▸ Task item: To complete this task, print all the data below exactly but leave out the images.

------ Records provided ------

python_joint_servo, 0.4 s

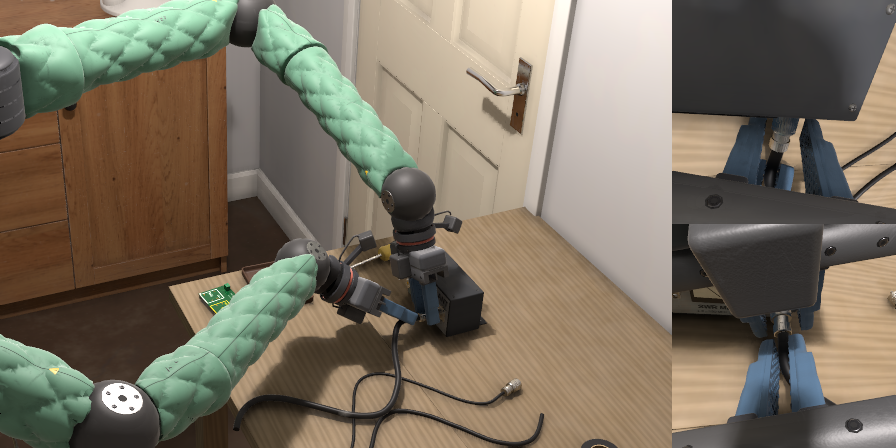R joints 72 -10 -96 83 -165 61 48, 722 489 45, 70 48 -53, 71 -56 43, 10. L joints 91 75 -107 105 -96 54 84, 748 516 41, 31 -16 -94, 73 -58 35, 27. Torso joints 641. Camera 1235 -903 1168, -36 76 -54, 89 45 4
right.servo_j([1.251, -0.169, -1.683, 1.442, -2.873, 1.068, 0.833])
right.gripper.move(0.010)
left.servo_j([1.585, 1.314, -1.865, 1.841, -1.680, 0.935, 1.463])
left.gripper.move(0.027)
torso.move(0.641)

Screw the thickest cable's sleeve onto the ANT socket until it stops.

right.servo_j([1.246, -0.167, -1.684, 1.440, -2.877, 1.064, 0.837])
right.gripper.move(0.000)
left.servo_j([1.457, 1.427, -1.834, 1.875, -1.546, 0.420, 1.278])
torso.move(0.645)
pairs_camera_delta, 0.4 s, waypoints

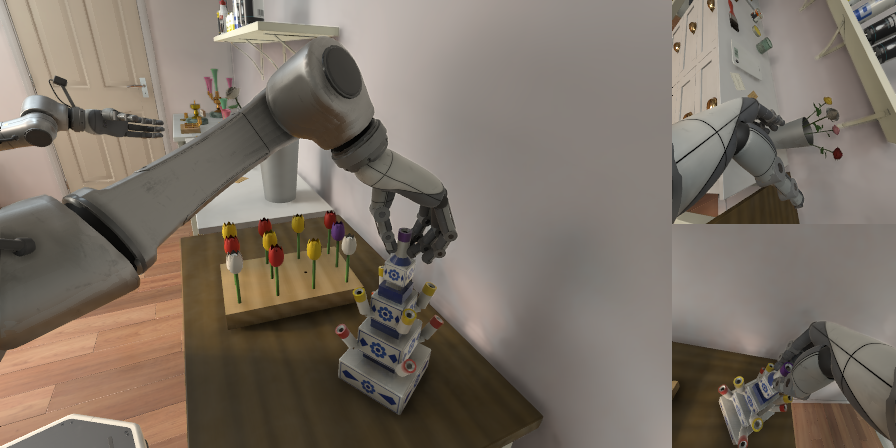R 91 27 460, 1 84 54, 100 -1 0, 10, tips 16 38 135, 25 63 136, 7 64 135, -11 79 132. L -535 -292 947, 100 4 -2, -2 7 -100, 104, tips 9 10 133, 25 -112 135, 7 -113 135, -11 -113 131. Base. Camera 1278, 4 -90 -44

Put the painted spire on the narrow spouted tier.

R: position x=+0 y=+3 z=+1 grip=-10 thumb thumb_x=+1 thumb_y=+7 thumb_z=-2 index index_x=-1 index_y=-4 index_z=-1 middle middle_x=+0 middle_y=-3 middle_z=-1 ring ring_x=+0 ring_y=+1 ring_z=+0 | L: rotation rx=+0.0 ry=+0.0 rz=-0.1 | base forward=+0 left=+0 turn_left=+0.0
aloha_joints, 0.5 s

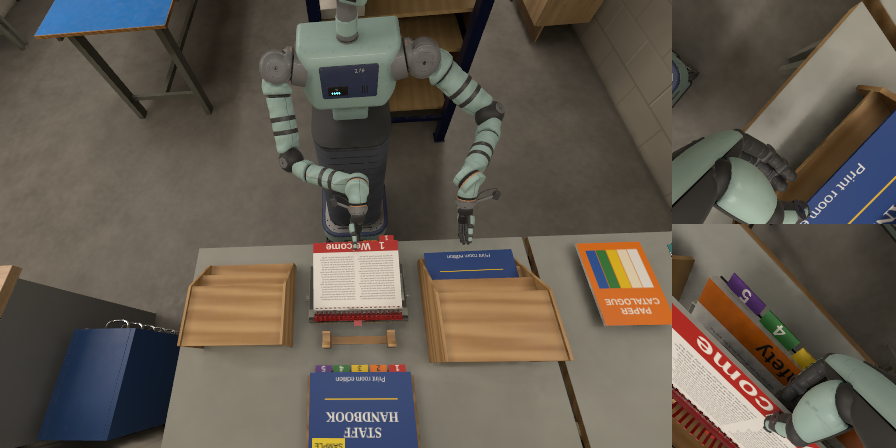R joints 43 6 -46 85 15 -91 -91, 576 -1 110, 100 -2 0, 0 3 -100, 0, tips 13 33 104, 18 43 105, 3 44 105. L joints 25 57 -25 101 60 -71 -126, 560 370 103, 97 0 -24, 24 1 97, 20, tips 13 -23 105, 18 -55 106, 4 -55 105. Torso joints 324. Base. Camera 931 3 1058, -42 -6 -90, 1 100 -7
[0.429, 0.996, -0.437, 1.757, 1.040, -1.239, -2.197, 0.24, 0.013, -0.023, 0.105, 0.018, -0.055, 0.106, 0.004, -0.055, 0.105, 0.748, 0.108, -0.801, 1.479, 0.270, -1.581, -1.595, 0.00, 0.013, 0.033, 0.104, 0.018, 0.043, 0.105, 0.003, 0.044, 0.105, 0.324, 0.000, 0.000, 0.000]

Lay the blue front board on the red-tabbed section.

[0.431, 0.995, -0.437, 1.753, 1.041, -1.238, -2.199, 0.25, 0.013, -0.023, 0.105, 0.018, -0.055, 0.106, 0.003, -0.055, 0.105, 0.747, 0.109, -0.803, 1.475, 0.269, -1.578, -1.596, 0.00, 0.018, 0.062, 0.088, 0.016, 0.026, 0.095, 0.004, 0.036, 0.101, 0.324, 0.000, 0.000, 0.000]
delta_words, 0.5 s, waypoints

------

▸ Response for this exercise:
python_joint_servo, 0.4 s

R joints 72 -10 -96 83 -165 61 48, 722 489 45, 70 48 -53, 71 -56 43, 10. L joints 91 75 -107 105 -96 54 84, 748 516 41, 31 -16 -94, 73 -58 35, 27. Torso joints 641. Camera 1235 -903 1168, -36 76 -54, 89 45 4
right.servo_j([1.251, -0.169, -1.683, 1.442, -2.873, 1.068, 0.833])
right.gripper.move(0.010)
left.servo_j([1.585, 1.314, -1.865, 1.841, -1.680, 0.935, 1.463])
left.gripper.move(0.027)
torso.move(0.641)

Screw the thickest cable's sleeve onto the ANT socket until it stops.

right.servo_j([1.246, -0.167, -1.684, 1.440, -2.877, 1.064, 0.837])
right.gripper.move(0.000)
left.servo_j([1.457, 1.427, -1.834, 1.875, -1.546, 0.420, 1.278])
torso.move(0.645)
pairs_camera_delta, 0.4 s, waypoints

R 91 27 460, 1 84 54, 100 -1 0, 10, tips 16 38 135, 25 63 136, 7 64 135, -11 79 132. L -535 -292 947, 100 4 -2, -2 7 -100, 104, tips 9 10 133, 25 -112 135, 7 -113 135, -11 -113 131. Base. Camera 1278, 4 -90 -44

Put the painted spire on the narrow spouted tier.

R: position x=+0 y=+3 z=+1 grip=-10 thumb thumb_x=+1 thumb_y=+7 thumb_z=-2 index index_x=-1 index_y=-4 index_z=-1 middle middle_x=+0 middle_y=-3 middle_z=-1 ring ring_x=+0 ring_y=+1 ring_z=+0 | L: rotation rx=+0.0 ry=+0.0 rz=-0.1 | base forward=+0 left=+0 turn_left=+0.0
aloha_joints, 0.5 s

R joints 43 6 -46 85 15 -91 -91, 576 -1 110, 100 -2 0, 0 3 -100, 0, tips 13 33 104, 18 43 105, 3 44 105. L joints 25 57 -25 101 60 -71 -126, 560 370 103, 97 0 -24, 24 1 97, 20, tips 13 -23 105, 18 -55 106, 4 -55 105. Torso joints 324. Base. Camera 931 3 1058, -42 -6 -90, 1 100 -7
[0.429, 0.996, -0.437, 1.757, 1.040, -1.239, -2.197, 0.24, 0.013, -0.023, 0.105, 0.018, -0.055, 0.106, 0.004, -0.055, 0.105, 0.748, 0.108, -0.801, 1.479, 0.270, -1.581, -1.595, 0.00, 0.013, 0.033, 0.104, 0.018, 0.043, 0.105, 0.003, 0.044, 0.105, 0.324, 0.000, 0.000, 0.000]

Lay the blue front board on the red-tabbed section.

[0.431, 0.995, -0.437, 1.753, 1.041, -1.238, -2.199, 0.25, 0.013, -0.023, 0.105, 0.018, -0.055, 0.106, 0.003, -0.055, 0.105, 0.747, 0.109, -0.803, 1.475, 0.269, -1.578, -1.596, 0.00, 0.018, 0.062, 0.088, 0.016, 0.026, 0.095, 0.004, 0.036, 0.101, 0.324, 0.000, 0.000, 0.000]
delta_words, 0.5 s, waypoints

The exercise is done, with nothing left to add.